Sunday, February 7, 2010

Little Brother, by Cory Doctorow


Little Brother, by Cory Doctorow. New York: Tor Teen, 2008. ISBN-10: 0765319853; ISBN-13: 978-0765319852. 384 p. It is also available as a free download, under a Creative Commons Attribution-Noncommercial-ShareAlike license, at Cory Doctorow's website, Craphound.

Plot Summary
After a terrorist bombs the Bay Bridge in San Francisco, Marcus and his friends are apprehended by the Department of Homeland Security as possible terrorists. After physical torture and psychological stress in captivity, Marcus and most of his friends are released. Marcus then starts an underground campaign to overthrow the corrupt government agency that is determined to reduce civil liberties in the name of protection against terrorists.

Critical Evaluation
Doctorow's allegory of post-9-11 America can be heavy-handed at times, but is still eminently readable. In the days of enemy combatants and Guantanamo Bay, the story seems especially relevant. However, Marcus is almost preternaturally culturally aware, and the book reads almost more like a newspaper editorial than a novel. Doctorow goes off onto tangents about RFID tags, cryptography, and public key exchanges that may confuse the less technologically-minded reader. Despite this, Little Brother is a compelling read.

Reader’s Annotation
What if your government was making your life less safe? That's exactly what happens in San Francisco after a terrorist blows up the Bay Bridge. Can a 17 year old and his online friends take on the DHS?

Author Information
Cory Doctorow is a science fiction author, blogger, and activist. Born in Toronto, Canada, he lives in London. He is the co-editor of the popular website Boing Boing, the former European director of the Electronic Frontier Federation, and co-founded the UK Open Rights Group. He blogs at craphound.com.

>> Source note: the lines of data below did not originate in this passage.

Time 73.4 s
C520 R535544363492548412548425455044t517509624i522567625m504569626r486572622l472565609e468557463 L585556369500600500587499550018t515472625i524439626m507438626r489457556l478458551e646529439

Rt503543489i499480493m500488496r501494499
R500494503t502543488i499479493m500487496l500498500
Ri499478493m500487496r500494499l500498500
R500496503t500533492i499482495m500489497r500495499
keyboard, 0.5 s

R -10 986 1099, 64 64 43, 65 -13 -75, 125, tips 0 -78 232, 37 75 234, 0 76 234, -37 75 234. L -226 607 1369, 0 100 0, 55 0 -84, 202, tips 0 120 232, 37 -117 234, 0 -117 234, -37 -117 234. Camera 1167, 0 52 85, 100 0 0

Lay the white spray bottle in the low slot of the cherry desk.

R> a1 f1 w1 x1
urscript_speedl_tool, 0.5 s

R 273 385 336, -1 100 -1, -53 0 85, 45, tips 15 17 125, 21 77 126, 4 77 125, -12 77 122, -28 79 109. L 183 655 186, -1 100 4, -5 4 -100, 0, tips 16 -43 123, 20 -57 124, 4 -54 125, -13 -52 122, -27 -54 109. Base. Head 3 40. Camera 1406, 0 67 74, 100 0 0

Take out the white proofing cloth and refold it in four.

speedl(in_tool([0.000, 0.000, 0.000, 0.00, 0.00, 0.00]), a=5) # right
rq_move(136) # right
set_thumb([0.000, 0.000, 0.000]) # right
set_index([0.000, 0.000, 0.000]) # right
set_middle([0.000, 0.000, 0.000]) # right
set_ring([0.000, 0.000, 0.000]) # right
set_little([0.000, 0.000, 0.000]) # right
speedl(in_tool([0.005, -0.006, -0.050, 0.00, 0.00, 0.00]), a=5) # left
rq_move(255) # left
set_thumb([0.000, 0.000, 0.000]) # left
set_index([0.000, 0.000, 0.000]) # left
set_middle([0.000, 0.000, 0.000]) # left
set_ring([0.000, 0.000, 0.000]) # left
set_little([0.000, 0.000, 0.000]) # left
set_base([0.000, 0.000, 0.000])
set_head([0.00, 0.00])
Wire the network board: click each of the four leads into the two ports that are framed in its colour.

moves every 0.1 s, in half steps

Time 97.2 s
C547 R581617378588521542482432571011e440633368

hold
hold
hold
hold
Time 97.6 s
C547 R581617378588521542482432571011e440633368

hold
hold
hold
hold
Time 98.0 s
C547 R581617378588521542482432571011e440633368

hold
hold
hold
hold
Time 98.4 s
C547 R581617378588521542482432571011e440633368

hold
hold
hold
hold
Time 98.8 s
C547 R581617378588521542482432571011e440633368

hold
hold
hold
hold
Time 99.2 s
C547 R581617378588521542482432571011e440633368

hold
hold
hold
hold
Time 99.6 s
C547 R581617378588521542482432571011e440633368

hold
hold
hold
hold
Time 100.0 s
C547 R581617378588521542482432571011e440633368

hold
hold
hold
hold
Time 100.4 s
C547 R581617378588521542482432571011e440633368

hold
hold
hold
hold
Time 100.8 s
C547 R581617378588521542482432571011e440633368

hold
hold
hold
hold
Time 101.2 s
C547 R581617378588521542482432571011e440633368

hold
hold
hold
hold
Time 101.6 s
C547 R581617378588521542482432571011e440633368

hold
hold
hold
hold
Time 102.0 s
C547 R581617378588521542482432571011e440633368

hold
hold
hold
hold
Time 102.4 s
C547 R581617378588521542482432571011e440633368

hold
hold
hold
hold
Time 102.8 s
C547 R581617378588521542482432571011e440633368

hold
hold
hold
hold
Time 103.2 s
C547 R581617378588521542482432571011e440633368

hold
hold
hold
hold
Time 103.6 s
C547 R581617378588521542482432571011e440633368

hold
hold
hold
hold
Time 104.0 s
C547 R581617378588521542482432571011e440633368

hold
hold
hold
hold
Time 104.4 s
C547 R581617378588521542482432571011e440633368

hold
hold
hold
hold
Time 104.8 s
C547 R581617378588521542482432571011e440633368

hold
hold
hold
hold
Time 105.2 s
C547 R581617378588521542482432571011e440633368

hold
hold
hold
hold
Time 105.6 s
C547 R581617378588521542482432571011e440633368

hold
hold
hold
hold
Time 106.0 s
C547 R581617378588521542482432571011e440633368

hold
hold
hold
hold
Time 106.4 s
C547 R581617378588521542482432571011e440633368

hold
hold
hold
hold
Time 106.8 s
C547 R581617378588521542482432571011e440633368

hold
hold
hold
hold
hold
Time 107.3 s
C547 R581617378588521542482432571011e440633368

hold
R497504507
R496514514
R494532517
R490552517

Doctorow is in the minority among writers because, although his books are published as hard copies by Harper Collins UK and Tor Books, they are published simultaneously online under Creative Commons licenses that encourage their re-use and sharing (source). One reason he publishes his work online is that "the electronic book is more often an enticement than a substitute. The problem of authorship is not piracy but obscurity. And people don’t read long works on screens if they have the choice, not because screens aren’t good enough but because computers are too distracting. Doing anything for more than ten minutes in front of your computer is really hard. I don’t buy that screens are hard, because otherwise people wouldn’t play World of Warcraft for 20 hours at a stretch or read their Email for 20 hours." His popularity is a testament to the fact that the paradigm of publishing really is changing and that online models of distribution can be successful.

Genre
Science fiction: cyberpunk

Curriculum Ties
Computer science: hacking, surveillance, RFID technology
Math: cryptography
Civics: First Amendment rights, privacy

Booktalking Ideas
If you were arrested for terrorism and you were innocent, how would you react? What if you could change the country through hacking and internet use?

Reading Level/Interest Age
ATOS Book Level: 5.9
Interest level, grades 9+

Challenge Issues
Language.
Sexual content.

I included this book because we were already reading it for class, and I thought it would be interesting to have a record of my own annotations before the class discussion.